Haskell’s chapter on Huizinga is the longest and most profound, even if the acerbic note of criticism, the preoccupation with failure, are still present. But here at last was a historian whose evidence was primarily works of art – namely, the paintings of the brothers Van Eyck and their followers. Yet in his interpretation of them, Haskell is surely unfair to say that ‘sterility of the imagination lies at the heart of Huizinga’s conception of the waning Middle Ages.’

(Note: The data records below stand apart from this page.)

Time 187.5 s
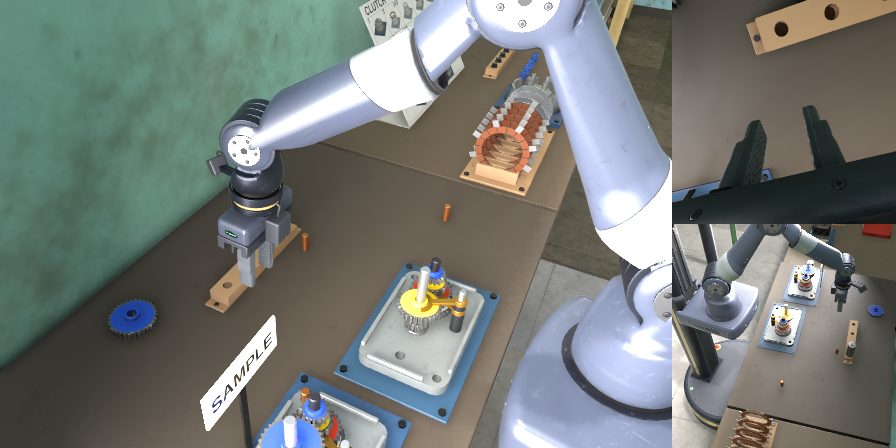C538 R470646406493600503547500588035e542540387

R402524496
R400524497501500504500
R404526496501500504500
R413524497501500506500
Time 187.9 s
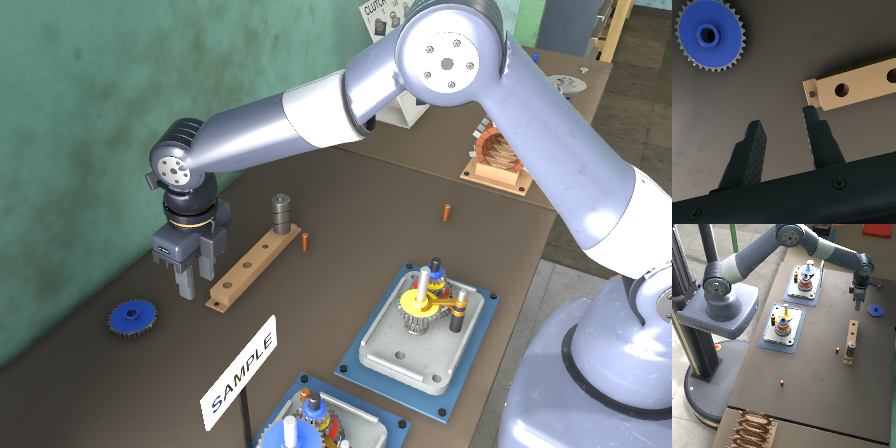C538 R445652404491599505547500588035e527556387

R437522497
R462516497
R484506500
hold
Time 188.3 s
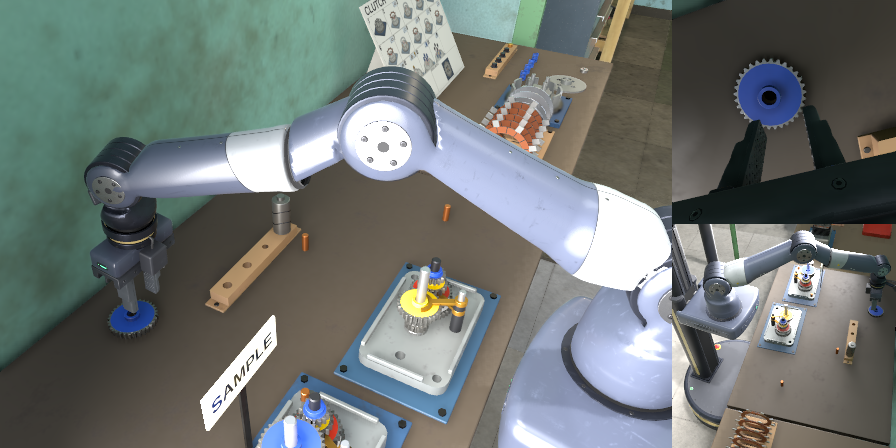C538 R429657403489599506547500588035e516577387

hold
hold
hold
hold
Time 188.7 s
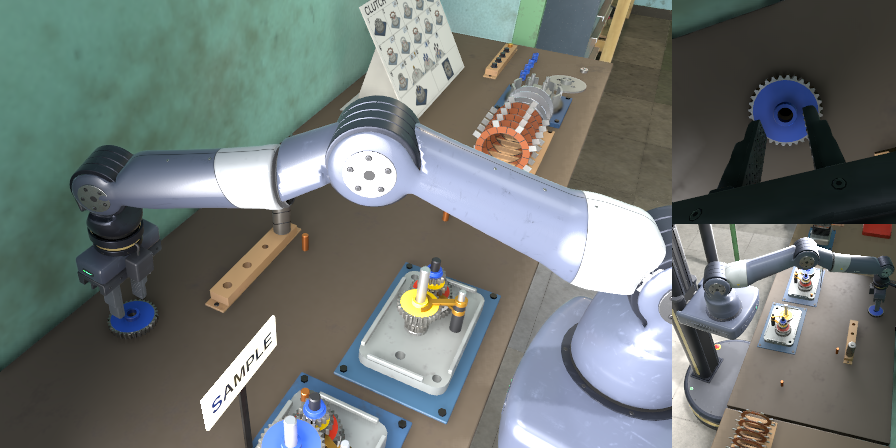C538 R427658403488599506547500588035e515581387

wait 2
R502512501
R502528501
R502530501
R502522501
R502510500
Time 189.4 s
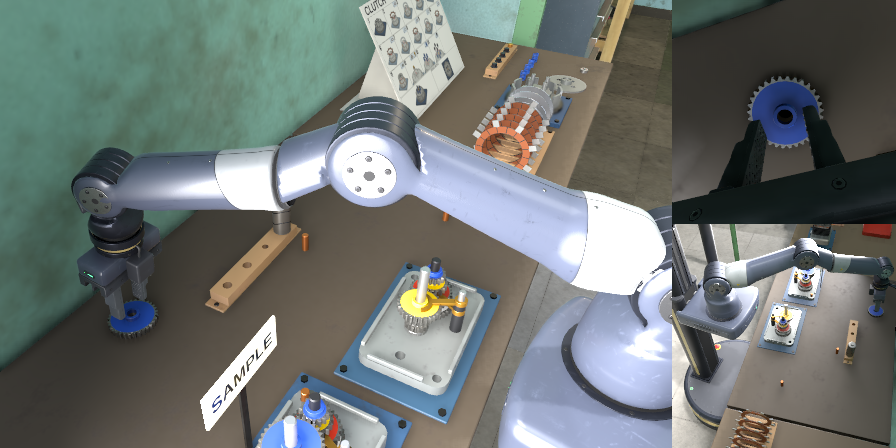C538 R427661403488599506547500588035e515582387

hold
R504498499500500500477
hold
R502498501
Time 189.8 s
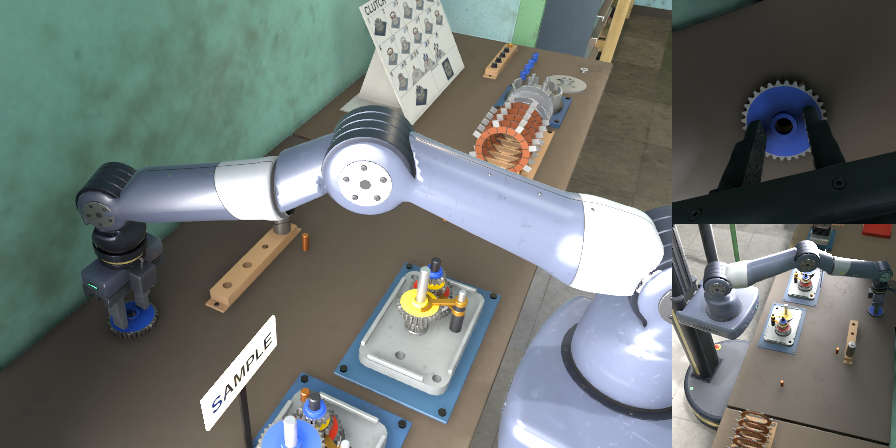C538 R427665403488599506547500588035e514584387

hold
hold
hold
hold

What is one to make of this fascinating, amazingly erudite, rambling set of essays, which reveal the intellectual and aesthetic failure of generation after generation of historians to grapple successfully with the evidence offered by the visual image? There is no book quite like this, and I doubt if it will ever have a competitor. Haskell’s sceptical dismissal of all his predecessors is ultimately jarring, despite the obvious justice of much of the criticism, and the splendour of the illustrations. Above all the book lacks an arrangement, or an argument, or a theory to hold it together. As such it is a triumph of British empiricism, with all its virtues of immense erudition, scrupulous attention to detail, dogged common sense and a jaundiced view of fellow workers in the field. Where is truth? Haskell scrupulously does not say. Reading his book is almost – but thank God, not quite – enough to push one into a Post-Modernist denial of its very existence.